I'm sorry I'm not much more use; as I say, I'm so used to using foods you can't have that I struggle to think of ideas which don't use them. A quick flick through a couple of recipe books hasn't actually helped much; I personally like Italian food (as you'd probably guessed), and it's amazing how many dishes use cheese or deli meats.

If I think of anything else I'll post it here.

See what I mean? I'm experiencing the same problem as you are -- you're so used to foods I can't have that it's difficult to conceive of other options; while, simultaneously, I'm so used to the same foods I've eaten for the past four years that I find it difficult to conceive of other options. It's the same phenomenon :)

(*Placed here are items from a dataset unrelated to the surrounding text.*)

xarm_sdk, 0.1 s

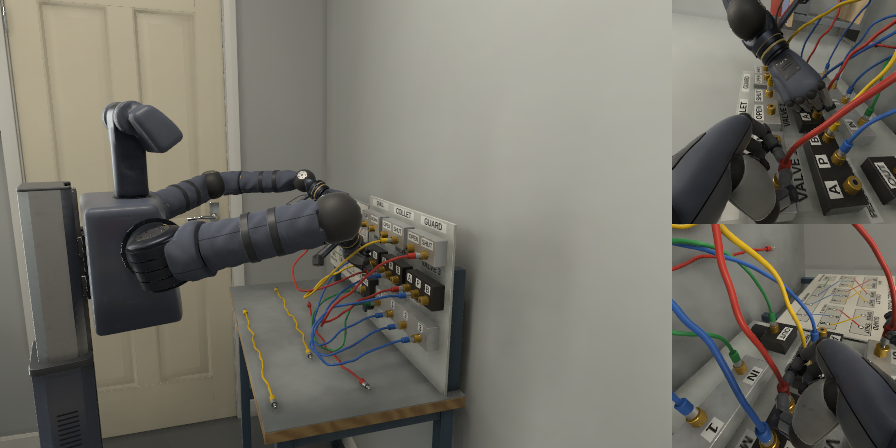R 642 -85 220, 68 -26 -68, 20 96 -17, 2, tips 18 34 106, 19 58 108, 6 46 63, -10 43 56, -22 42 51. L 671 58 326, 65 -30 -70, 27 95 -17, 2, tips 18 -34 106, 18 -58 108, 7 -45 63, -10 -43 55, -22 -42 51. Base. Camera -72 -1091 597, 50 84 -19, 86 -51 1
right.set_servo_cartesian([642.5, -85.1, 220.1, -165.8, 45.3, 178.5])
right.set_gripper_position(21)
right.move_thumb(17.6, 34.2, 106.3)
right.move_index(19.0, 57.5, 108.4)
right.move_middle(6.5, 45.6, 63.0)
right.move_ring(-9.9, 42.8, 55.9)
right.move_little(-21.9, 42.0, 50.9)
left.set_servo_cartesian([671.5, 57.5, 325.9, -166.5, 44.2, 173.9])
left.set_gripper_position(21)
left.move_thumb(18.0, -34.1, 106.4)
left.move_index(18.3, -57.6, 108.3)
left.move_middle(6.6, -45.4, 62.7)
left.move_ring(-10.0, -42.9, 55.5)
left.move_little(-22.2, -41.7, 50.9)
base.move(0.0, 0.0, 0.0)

As for the change of pace: That's not a bad idea, honestly. Typically, though I like to use my leftovers as meals for when I have to be out and about for classes, as I won't be able to cook then -- I have time to cook at breakfast, so I save my pre-prepared meals for when I won't be able to cook.

And BDK: Yep, cracked it open; it's damn, damn good. Like fine wine.